Cheap VPS & Xen Server


Residential Proxy Network - Hourly & Monthly Packages

Installing and Configuring Openfiler with DRBD and Heartbeat


Introduction

Openfiler is a high performance operating system tailored for use as a SAN/NAS appliance. This configuration will enable two Openfiler appliances to work in an Active/Passive high availability scenario.

 

Requirements

Hardware

  • 2 x boxes that meet the minimum spec of Openfiler’s hardware specifications.
  • 2 x ethernet interfaces in each box
  • Openfiler 2.3 installation media.
  • Both boxes should have the same size drives in each to avoid any replication inconsistencies.

Software

Install Openfiler 2.3 on both boxes utilizing a disk setup such as the following:

  • 3 GB root (“/”) partition
  • 2 GB “swap” partition
  • 512 MB “/meta” partition (used for DRBD0)
  • Data partition configured as an unmounted LVM (used for DRBD1)

 

Configuration

Network

Each Openfiler appliance will have two NICs: one for communicating with the LAN, the other for communicating with the
other SAN (via direct cable).

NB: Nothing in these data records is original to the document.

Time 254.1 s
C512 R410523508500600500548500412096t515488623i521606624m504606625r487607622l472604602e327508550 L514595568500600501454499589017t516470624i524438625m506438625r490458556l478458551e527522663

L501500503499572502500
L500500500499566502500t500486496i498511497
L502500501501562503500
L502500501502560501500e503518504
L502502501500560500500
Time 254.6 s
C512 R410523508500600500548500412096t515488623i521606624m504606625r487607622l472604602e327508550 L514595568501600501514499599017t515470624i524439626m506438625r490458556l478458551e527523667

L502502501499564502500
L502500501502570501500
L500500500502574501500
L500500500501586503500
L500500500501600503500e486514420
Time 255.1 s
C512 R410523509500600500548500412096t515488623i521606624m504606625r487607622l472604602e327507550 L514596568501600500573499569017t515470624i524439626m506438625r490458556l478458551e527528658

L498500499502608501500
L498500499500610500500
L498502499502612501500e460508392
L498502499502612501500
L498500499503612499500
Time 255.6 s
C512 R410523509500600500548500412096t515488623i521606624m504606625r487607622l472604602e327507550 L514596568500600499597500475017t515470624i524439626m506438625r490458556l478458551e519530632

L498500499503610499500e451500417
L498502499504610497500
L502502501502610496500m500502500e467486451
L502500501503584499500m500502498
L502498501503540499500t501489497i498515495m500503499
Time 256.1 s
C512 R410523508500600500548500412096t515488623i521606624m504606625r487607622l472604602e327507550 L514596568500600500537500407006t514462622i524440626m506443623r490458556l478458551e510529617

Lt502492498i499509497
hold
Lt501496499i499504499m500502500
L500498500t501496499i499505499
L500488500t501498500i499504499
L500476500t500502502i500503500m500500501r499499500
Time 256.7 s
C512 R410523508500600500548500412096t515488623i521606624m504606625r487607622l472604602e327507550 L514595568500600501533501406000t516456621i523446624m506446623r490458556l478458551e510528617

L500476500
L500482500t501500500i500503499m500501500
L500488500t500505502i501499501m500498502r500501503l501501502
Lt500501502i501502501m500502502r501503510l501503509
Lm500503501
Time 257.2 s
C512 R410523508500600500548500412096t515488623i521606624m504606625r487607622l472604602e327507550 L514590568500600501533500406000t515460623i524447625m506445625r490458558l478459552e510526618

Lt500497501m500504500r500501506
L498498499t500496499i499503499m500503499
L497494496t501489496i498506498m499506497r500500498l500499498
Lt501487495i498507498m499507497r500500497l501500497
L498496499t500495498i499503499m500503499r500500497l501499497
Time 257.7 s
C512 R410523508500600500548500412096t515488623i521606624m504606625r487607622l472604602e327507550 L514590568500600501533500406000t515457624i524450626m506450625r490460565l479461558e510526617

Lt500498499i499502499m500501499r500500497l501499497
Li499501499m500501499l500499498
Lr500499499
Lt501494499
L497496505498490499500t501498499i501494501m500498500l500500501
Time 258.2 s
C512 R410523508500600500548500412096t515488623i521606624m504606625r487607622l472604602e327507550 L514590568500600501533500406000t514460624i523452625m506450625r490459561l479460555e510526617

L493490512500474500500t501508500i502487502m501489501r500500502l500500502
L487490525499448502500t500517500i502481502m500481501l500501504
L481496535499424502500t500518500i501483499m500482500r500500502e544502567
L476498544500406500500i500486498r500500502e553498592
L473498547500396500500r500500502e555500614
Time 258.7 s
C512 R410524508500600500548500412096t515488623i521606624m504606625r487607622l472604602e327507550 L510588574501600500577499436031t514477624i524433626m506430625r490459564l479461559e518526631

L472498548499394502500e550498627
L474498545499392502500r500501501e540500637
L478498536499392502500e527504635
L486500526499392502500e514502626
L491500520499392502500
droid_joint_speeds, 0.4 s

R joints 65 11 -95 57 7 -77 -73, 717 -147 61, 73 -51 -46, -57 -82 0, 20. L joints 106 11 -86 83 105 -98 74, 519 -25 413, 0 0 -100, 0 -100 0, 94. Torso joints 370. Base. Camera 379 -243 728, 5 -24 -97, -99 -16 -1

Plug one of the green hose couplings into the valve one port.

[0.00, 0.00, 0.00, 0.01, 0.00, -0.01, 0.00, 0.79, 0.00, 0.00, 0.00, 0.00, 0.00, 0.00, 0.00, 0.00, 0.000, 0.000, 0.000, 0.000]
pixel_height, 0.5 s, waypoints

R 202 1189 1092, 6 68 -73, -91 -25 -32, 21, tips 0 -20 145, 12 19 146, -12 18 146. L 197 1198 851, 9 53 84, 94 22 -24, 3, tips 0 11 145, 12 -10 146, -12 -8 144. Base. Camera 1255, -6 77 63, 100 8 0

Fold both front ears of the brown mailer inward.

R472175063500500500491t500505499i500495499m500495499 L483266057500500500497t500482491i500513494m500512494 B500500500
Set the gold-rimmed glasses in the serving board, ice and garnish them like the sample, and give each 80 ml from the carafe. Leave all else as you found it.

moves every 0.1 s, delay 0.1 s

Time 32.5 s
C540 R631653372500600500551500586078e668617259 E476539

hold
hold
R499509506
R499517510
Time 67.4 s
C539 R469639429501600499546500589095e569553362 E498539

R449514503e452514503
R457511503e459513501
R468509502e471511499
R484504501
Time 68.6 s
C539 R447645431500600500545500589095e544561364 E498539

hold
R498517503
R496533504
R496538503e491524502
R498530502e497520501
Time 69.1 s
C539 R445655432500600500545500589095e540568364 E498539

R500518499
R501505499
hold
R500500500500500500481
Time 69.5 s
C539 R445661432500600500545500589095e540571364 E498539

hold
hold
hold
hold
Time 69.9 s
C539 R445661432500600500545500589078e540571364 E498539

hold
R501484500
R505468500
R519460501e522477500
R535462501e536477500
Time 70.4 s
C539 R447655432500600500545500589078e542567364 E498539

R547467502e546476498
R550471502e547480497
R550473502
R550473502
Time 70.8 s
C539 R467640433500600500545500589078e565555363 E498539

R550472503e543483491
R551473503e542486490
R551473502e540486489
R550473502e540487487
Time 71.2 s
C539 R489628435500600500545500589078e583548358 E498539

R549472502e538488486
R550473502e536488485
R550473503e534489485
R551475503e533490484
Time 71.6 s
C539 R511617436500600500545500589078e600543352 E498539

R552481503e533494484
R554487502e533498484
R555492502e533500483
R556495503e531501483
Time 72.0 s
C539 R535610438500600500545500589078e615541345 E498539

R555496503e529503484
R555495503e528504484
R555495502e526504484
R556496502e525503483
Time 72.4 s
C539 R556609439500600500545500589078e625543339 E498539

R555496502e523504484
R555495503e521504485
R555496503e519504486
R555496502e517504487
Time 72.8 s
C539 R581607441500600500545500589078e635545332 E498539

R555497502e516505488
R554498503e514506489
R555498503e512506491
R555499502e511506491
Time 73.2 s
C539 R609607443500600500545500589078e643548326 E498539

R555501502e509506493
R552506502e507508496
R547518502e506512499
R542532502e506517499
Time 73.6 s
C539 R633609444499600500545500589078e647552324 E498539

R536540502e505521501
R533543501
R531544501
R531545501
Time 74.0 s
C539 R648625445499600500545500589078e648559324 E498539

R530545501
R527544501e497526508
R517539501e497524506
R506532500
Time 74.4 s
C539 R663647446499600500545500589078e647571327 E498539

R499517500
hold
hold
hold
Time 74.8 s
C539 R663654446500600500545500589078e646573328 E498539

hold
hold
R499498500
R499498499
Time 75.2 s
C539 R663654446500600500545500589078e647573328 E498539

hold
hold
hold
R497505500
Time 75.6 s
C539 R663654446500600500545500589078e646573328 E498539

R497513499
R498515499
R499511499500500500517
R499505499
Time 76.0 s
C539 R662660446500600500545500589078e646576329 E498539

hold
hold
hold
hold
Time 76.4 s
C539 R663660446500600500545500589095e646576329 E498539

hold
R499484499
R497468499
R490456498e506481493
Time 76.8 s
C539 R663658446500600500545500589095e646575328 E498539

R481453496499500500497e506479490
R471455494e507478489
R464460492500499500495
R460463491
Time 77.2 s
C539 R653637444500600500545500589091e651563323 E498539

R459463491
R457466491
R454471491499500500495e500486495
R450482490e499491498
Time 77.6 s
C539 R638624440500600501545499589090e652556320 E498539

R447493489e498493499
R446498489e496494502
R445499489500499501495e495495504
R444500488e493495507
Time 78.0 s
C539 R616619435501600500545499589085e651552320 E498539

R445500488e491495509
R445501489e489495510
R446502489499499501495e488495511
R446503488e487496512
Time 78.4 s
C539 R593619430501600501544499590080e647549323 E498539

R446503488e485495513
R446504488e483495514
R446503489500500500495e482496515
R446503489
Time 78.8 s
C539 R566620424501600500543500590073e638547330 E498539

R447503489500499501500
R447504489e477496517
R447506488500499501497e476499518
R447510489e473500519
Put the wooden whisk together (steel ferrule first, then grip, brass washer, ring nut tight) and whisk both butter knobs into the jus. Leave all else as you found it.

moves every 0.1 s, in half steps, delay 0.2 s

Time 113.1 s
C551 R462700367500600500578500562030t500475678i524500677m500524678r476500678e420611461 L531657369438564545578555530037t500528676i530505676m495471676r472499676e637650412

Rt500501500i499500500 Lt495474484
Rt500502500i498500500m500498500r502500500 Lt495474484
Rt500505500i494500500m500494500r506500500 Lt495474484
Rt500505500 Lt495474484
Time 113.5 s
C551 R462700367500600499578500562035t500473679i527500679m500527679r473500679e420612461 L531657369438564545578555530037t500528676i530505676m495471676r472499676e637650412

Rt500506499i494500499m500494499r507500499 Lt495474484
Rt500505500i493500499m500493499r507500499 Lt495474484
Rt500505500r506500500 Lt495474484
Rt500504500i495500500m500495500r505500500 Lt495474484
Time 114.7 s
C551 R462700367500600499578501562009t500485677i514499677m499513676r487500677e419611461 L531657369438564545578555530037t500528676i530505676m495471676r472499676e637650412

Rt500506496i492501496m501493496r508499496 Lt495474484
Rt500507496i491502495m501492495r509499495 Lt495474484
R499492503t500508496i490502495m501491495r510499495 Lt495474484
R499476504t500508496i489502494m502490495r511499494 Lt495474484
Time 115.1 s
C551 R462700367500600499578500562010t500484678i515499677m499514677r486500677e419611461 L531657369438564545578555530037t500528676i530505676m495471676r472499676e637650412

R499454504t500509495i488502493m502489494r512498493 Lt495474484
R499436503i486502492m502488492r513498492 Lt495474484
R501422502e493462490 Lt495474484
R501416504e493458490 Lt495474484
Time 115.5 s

The first will be used for administration, to communicate directly with each node.

A third “virtual” interface is used by the heartbeat service and is what will be used by computers on the LAN.

Below is what is used:

filer01

  • LAN Interface (eth0) 192.168.1.18
  • Replication Interface (eth1) 10.188.188.1

filer02

  • LAN Interface (eth0) 192.168.1.19
  • Replication Interface (eth1) 10.188.188.2

HA NAS/SAN Address (eth0) 192.168.1.17

  • This is configured in the cluster.xml file (do not attempt to configure anywhere else)

 

Hostname Setup

For both nodes to be able to recognize each other by name, configure the hosts file on each computer.
Modify our /etc/hosts (on filer01):

# Do not remove the following line, or various programs
# that require network functionality will fail.
127.0.0.1 filer01 localhost.localdomain localhost
10.188.188.2 filer02

Modify our /etc/hosts (on filer02):

# Do not remove the following line, or various programs
# that require network functionality will fail.
127.0.0.1 filer02 localhost.localdomain localhost
10.188.188.1 filer01

 

SSH Shared keys

To allow the two Openfiler appliances to talk to each other without having to use a password, use SSH shared keys.

On filer01:

root@filer01 ~# ssh-keygen -t dsa

Hit enter at the prompts (don’t set a password on the key).

On filer02:

root@filer02 ~# ssh-keygen -t dsa

Hit enter at the prompts (don’t set a password on the key).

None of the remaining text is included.